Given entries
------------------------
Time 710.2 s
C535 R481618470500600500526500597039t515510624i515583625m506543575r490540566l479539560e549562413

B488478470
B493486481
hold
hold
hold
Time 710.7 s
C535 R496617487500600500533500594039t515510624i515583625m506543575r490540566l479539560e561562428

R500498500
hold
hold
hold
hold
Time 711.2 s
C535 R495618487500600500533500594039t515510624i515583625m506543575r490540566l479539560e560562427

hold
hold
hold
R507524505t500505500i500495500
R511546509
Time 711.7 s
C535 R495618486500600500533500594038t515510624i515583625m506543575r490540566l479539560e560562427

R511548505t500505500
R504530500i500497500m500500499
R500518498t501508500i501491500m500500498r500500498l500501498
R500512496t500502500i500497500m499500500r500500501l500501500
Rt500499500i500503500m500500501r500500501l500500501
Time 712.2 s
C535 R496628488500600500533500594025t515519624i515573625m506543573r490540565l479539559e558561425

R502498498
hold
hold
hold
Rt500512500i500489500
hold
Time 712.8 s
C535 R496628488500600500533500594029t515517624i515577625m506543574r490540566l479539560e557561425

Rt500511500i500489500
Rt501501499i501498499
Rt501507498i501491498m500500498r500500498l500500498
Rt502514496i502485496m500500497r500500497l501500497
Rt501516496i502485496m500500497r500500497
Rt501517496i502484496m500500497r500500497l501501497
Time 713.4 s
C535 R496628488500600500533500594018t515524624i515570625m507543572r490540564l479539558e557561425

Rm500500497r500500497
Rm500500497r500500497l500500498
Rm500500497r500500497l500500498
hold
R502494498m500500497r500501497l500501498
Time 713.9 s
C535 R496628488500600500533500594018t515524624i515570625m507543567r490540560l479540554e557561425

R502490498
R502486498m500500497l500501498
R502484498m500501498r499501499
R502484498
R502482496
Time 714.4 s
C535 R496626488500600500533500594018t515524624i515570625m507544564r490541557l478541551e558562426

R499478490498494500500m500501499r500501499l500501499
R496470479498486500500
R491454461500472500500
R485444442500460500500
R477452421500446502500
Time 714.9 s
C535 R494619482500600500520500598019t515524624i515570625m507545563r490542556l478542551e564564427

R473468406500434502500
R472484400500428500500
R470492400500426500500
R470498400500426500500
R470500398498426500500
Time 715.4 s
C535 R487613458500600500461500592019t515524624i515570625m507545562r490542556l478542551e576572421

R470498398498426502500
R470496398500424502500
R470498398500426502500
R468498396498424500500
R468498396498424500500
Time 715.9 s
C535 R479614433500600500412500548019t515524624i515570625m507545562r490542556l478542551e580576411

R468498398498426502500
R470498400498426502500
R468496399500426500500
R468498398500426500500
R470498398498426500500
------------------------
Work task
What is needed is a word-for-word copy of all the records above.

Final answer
Time 710.2 s
C535 R481618470500600500526500597039t515510624i515583625m506543575r490540566l479539560e549562413

B488478470
B493486481
hold
hold
hold
Time 710.7 s
C535 R496617487500600500533500594039t515510624i515583625m506543575r490540566l479539560e561562428

R500498500
hold
hold
hold
hold
Time 711.2 s
C535 R495618487500600500533500594039t515510624i515583625m506543575r490540566l479539560e560562427

hold
hold
hold
R507524505t500505500i500495500
R511546509
Time 711.7 s
C535 R495618486500600500533500594038t515510624i515583625m506543575r490540566l479539560e560562427

R511548505t500505500
R504530500i500497500m500500499
R500518498t501508500i501491500m500500498r500500498l500501498
R500512496t500502500i500497500m499500500r500500501l500501500
Rt500499500i500503500m500500501r500500501l500500501
Time 712.2 s
C535 R496628488500600500533500594025t515519624i515573625m506543573r490540565l479539559e558561425

R502498498
hold
hold
hold
Rt500512500i500489500
hold
Time 712.8 s
C535 R496628488500600500533500594029t515517624i515577625m506543574r490540566l479539560e557561425

Rt500511500i500489500
Rt501501499i501498499
Rt501507498i501491498m500500498r500500498l500500498
Rt502514496i502485496m500500497r500500497l501500497
Rt501516496i502485496m500500497r500500497
Rt501517496i502484496m500500497r500500497l501501497
Time 713.4 s
C535 R496628488500600500533500594018t515524624i515570625m507543572r490540564l479539558e557561425

Rm500500497r500500497
Rm500500497r500500497l500500498
Rm500500497r500500497l500500498
hold
R502494498m500500497r500501497l500501498
Time 713.9 s
C535 R496628488500600500533500594018t515524624i515570625m507543567r490540560l479540554e557561425

R502490498
R502486498m500500497l500501498
R502484498m500501498r499501499
R502484498
R502482496
Time 714.4 s
C535 R496626488500600500533500594018t515524624i515570625m507544564r490541557l478541551e558562426

R499478490498494500500m500501499r500501499l500501499
R496470479498486500500
R491454461500472500500
R485444442500460500500
R477452421500446502500
Time 714.9 s
C535 R494619482500600500520500598019t515524624i515570625m507545563r490542556l478542551e564564427

R473468406500434502500
R472484400500428500500
R470492400500426500500
R470498400500426500500
R470500398498426500500
Time 715.4 s
C535 R487613458500600500461500592019t515524624i515570625m507545562r490542556l478542551e576572421

R470498398498426502500
R470496398500424502500
R470498398500426502500
R468498396498424500500
R468498396498424500500
Time 715.9 s
C535 R479614433500600500412500548019t515524624i515570625m507545562r490542556l478542551e580576411

R468498398498426502500
R470498400498426502500
R468496399500426500500
R468498398500426500500
R470498398498426500500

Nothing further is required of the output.